Abstract
Fear of being involved in a malpractice lawsuit has spawned various defensive attitudes and behaviors in physicians. Despite the relative low rate of malpractice suits against psychiatrists, they too engage in defensive medicine. Simon's and Shuman's paper reviews the hidden danger to clinical care that defensive psychiatric practices can pose to both patients and doctors. This commentary further endorses the paper's position that the study of defensive medicine should be included in psychiatric residency training much like the study of countertransference.
By the time psychiatric residents reach their third or fourth training year, their lawyer phobia is well established. A phobia is an irrational or excessive fear of an object or situation. The residents’ fears of lawyers and legal matters are largely irrational and well out of proportion to their experiences. They fret about being sued, or worse, incarcerated, for some clinical stumble. Pulses rise with the mention of Tarasoff warnings. They lay awake obsessing over clinical decisions that might lead to a bad outcome. They engage in antiphobic behavior. They vigorously talk patients into signing voluntary admission agreements to avoid having to go to commitment hearings. They pack seminars on malpractice prevention. They order every test on every patient.

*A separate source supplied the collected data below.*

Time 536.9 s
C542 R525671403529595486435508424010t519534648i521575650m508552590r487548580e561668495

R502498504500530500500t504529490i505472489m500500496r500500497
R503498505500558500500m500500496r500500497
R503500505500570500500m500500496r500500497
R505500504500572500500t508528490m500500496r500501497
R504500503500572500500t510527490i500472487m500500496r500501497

Some dread their forensic rotations, fearing that they may encounter attorneys. They fear that in any encounter a lawyer may second-guess their decisions or uncover their hidden negligence. When asked to write reports for lawyers or judges, they burrow into medical jargon, holding onto obscure medical phrasing like transitional objects. They fear the scrutiny of attorneys. They fear having to defend their opinions or literally themselves against attorney inquiries. When attorneys give lectures in our teaching program, the residents pepper them with anecdotes about patients, in an apparent attempt to gain reassurance about their malpractice fears.

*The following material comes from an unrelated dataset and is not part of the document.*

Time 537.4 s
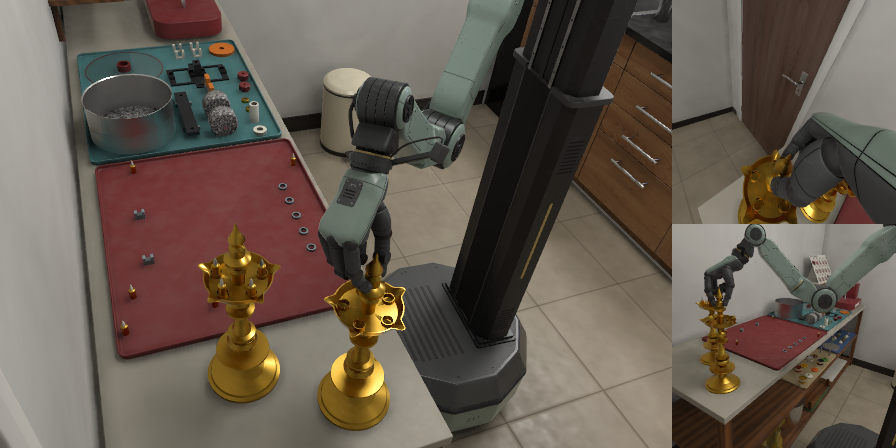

For some it is not a phobia per se, but amorphous anxiety. Some call it hate, as in “I just hate lawyers,” although it is not really hate at this stage of their medical development. The hate is a cover for or displacement of the fear, as in people who say they hate spiders, or snakes. For many, however, it is simply an inexplicable runaway fear. Whatever it is called, it can be pernicious and paralyzing.
I am not referring to physicians who have been sued. Over the years, I have evaluated or treated many physicians who have been sued. They are another group altogether. They have genuine, or reality-based dread, anger, and perhaps, hate, particularly if they are found liable in a trial.1 But this group of psychiatrists is relatively small, and residents are rarely exposed to them.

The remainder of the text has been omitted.